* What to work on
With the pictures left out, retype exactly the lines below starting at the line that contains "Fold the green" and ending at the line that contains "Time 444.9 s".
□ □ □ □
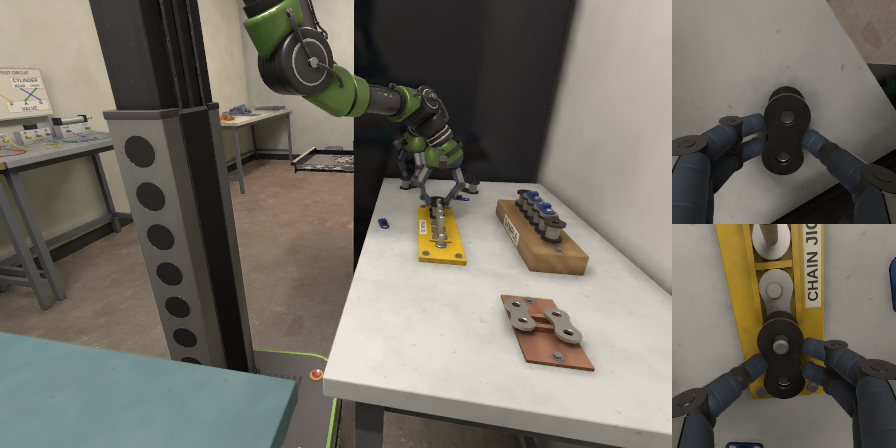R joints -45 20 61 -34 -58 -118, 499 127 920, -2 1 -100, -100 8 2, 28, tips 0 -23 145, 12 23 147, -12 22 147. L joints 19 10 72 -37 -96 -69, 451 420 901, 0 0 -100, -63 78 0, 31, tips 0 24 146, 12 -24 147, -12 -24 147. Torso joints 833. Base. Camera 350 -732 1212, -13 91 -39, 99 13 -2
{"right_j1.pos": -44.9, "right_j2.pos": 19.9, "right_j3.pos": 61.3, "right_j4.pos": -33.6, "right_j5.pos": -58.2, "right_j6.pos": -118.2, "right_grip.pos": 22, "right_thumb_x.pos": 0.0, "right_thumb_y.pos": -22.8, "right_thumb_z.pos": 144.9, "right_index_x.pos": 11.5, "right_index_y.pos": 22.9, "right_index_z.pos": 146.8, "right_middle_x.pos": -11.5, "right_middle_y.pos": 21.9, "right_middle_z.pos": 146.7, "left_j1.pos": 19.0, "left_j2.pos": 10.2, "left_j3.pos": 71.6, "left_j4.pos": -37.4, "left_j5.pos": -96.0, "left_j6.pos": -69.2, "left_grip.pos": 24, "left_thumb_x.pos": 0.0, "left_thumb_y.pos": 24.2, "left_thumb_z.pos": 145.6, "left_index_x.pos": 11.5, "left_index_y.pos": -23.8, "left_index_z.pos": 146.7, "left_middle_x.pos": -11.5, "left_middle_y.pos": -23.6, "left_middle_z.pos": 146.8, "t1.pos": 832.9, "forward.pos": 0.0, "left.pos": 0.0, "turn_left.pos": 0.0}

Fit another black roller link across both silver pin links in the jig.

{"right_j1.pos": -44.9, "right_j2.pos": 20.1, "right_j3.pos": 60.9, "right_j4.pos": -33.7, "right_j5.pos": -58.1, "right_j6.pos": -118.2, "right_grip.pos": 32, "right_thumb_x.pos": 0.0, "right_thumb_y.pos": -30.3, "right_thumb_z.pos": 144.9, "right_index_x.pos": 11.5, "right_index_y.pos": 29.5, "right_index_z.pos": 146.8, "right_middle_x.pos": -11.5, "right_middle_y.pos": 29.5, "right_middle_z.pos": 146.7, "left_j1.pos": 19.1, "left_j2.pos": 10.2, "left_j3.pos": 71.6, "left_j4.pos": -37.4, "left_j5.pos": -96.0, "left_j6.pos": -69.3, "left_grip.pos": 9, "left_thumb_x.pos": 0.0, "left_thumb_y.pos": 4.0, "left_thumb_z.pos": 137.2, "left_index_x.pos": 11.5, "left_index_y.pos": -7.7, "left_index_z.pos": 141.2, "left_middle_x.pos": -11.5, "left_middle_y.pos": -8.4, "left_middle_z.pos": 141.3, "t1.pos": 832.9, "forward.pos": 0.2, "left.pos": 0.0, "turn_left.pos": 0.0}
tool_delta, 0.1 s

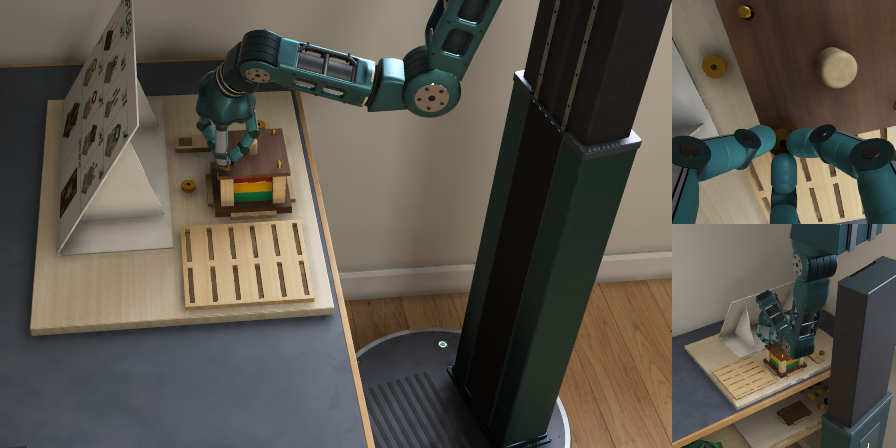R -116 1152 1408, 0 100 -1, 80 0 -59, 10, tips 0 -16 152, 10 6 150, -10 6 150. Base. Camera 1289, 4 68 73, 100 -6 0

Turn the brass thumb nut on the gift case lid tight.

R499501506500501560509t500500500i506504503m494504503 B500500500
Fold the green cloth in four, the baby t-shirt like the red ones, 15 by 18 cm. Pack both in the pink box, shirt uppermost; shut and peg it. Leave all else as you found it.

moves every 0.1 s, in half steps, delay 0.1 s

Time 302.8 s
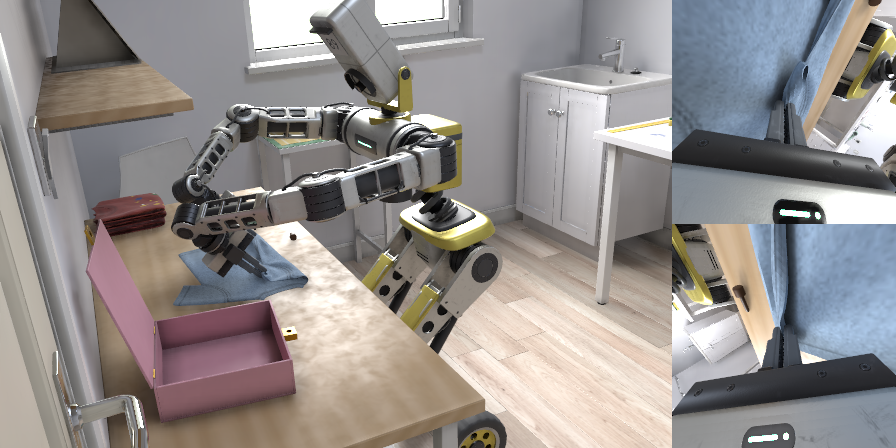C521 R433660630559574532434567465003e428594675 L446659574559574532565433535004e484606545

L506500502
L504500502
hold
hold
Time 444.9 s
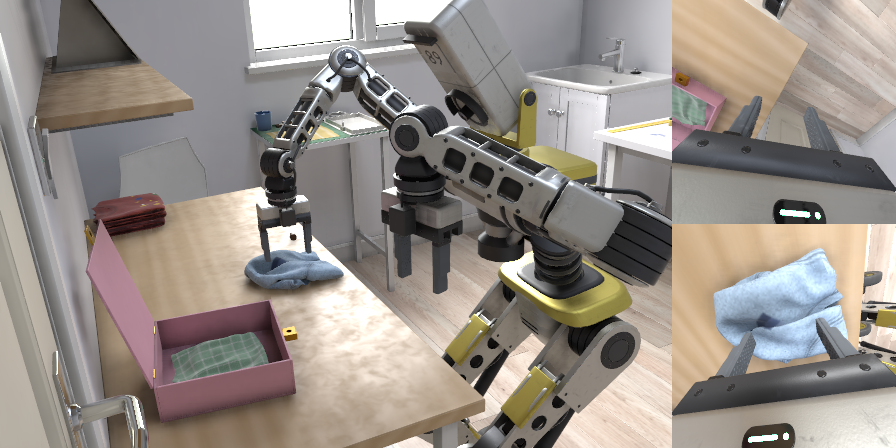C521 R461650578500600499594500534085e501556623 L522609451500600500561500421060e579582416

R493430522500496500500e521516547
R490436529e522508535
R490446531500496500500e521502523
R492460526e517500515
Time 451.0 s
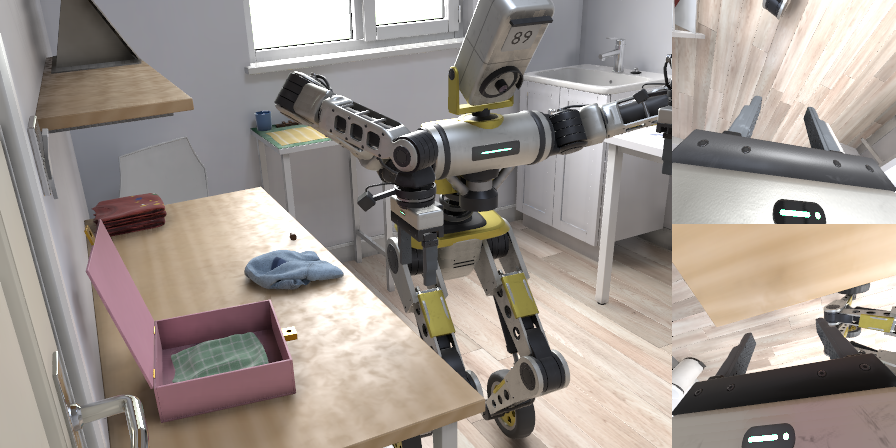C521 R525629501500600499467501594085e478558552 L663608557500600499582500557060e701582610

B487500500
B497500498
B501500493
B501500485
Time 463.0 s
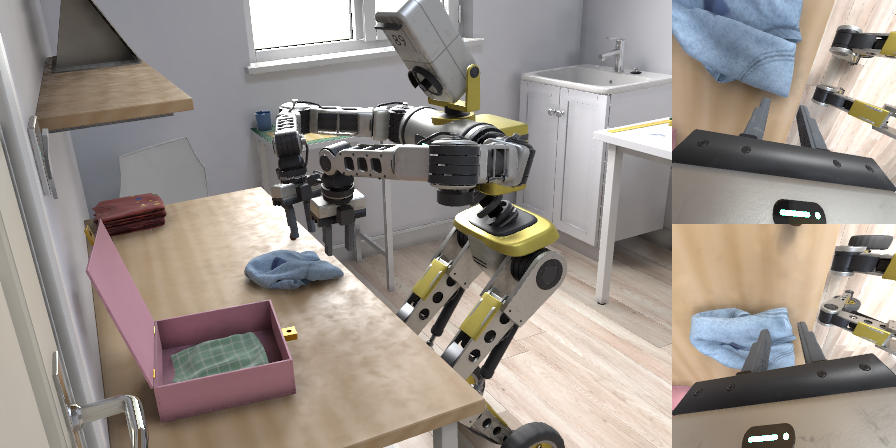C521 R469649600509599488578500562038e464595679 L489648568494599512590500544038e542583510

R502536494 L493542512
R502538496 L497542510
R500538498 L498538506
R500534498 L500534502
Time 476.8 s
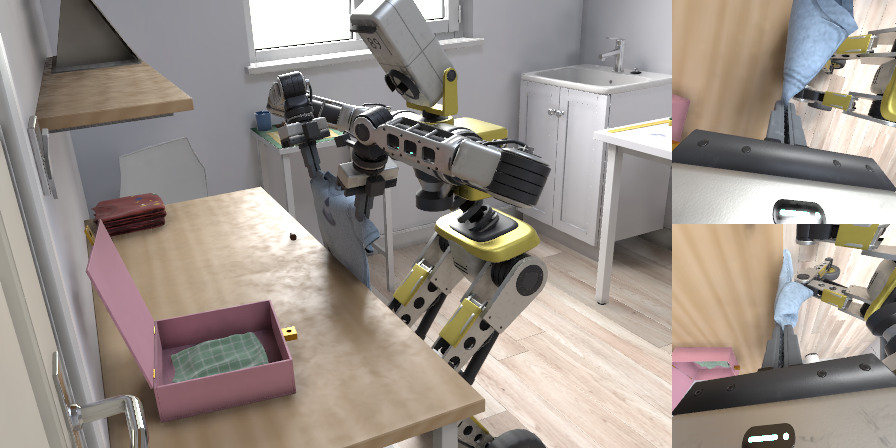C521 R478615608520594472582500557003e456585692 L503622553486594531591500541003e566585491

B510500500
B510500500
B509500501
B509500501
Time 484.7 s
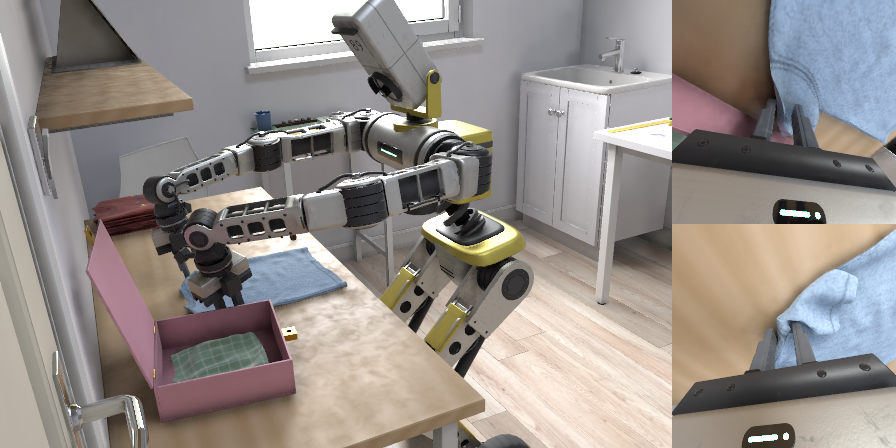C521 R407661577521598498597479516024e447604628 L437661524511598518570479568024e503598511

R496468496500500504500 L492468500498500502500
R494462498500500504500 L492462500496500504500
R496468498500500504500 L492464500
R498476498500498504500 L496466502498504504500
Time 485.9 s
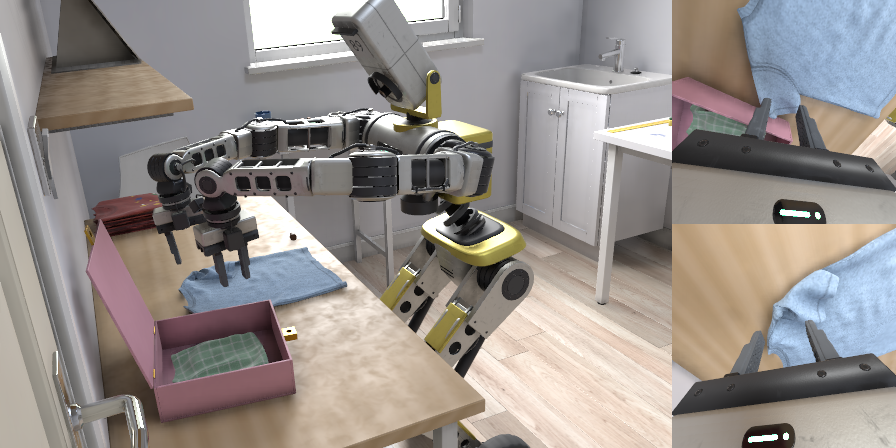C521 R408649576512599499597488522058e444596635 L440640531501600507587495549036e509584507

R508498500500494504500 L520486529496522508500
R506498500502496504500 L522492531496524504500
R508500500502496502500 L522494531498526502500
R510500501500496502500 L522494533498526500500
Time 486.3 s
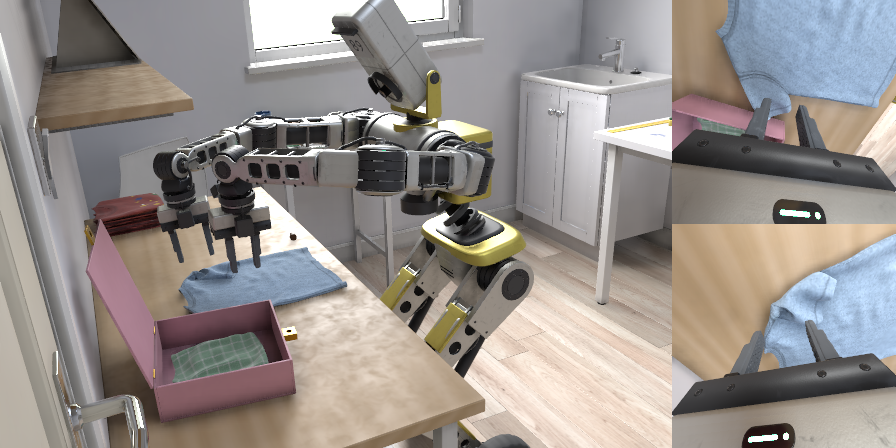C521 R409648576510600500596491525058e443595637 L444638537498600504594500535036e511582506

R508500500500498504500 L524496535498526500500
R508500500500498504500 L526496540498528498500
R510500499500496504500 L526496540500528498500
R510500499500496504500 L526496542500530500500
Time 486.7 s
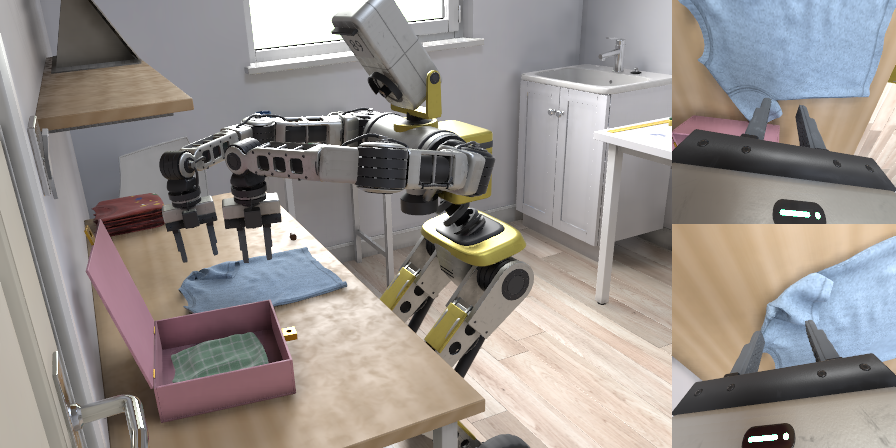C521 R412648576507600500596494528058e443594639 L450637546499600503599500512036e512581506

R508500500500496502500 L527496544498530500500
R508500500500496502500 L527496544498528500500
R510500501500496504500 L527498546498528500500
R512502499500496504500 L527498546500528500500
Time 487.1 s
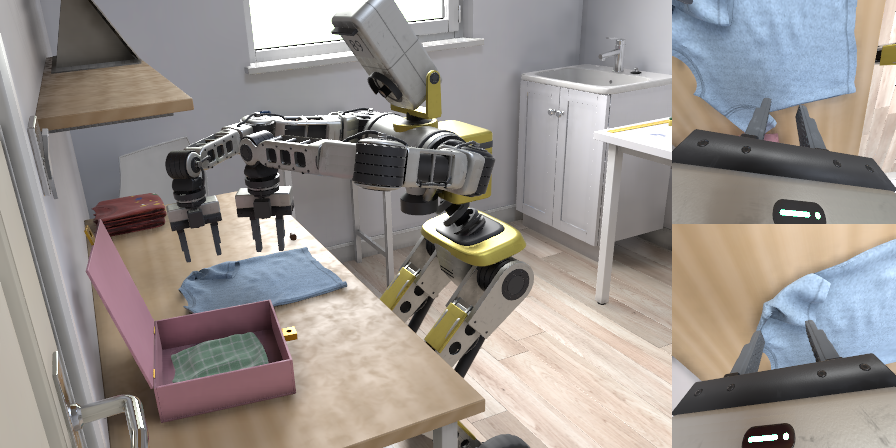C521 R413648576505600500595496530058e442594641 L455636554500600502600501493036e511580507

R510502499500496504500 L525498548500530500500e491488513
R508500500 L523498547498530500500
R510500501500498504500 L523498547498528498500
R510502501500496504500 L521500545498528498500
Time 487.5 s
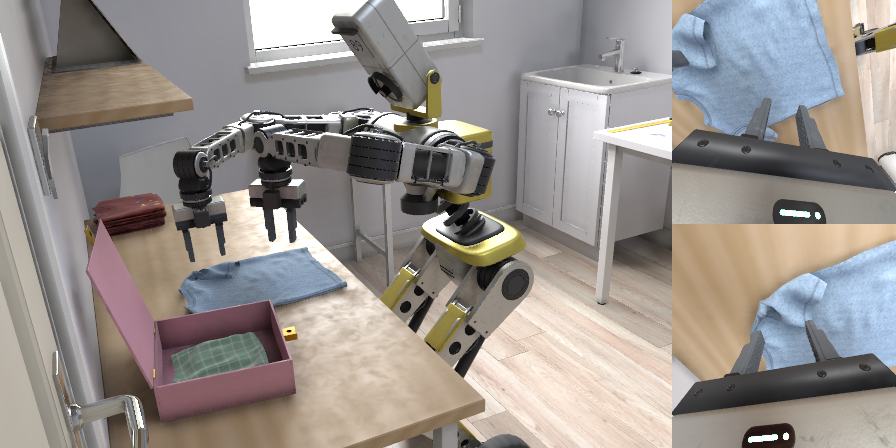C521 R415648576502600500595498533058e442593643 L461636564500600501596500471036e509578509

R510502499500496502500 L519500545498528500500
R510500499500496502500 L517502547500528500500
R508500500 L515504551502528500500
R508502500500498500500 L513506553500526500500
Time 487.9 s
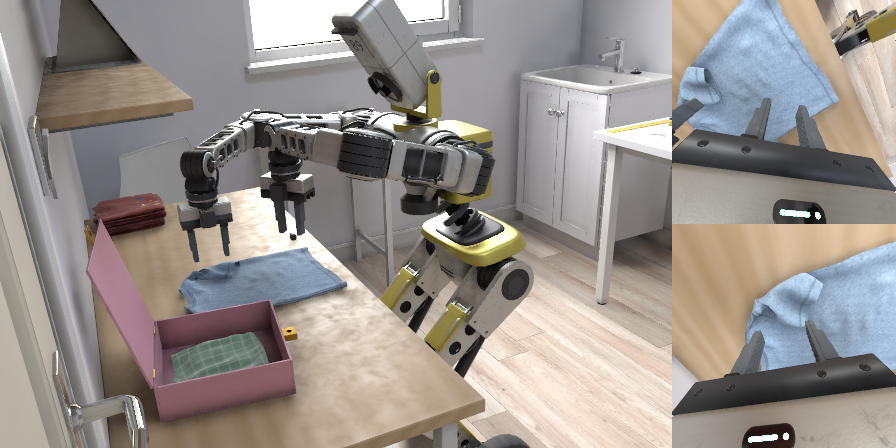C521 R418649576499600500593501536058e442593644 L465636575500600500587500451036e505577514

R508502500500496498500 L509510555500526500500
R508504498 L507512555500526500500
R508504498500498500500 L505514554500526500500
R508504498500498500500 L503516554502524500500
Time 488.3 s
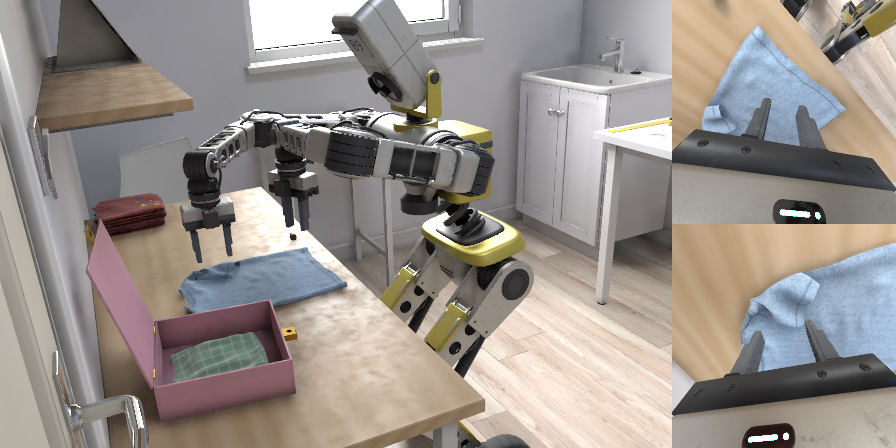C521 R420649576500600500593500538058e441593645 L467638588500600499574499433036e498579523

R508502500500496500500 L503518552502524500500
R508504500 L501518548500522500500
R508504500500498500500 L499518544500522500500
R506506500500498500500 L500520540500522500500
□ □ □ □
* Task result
Fold the green cloth in four, the baby t-shirt like the red ones, 15 by 18 cm. Pack both in the pink box, shirt uppermost; shut and peg it. Leave all else as you found it.

moves every 0.1 s, in half steps, delay 0.1 s

Time 302.8 s
C521 R433660630559574532434567465003e428594675 L446659574559574532565433535004e484606545

L506500502
L504500502
hold
hold
Time 444.9 s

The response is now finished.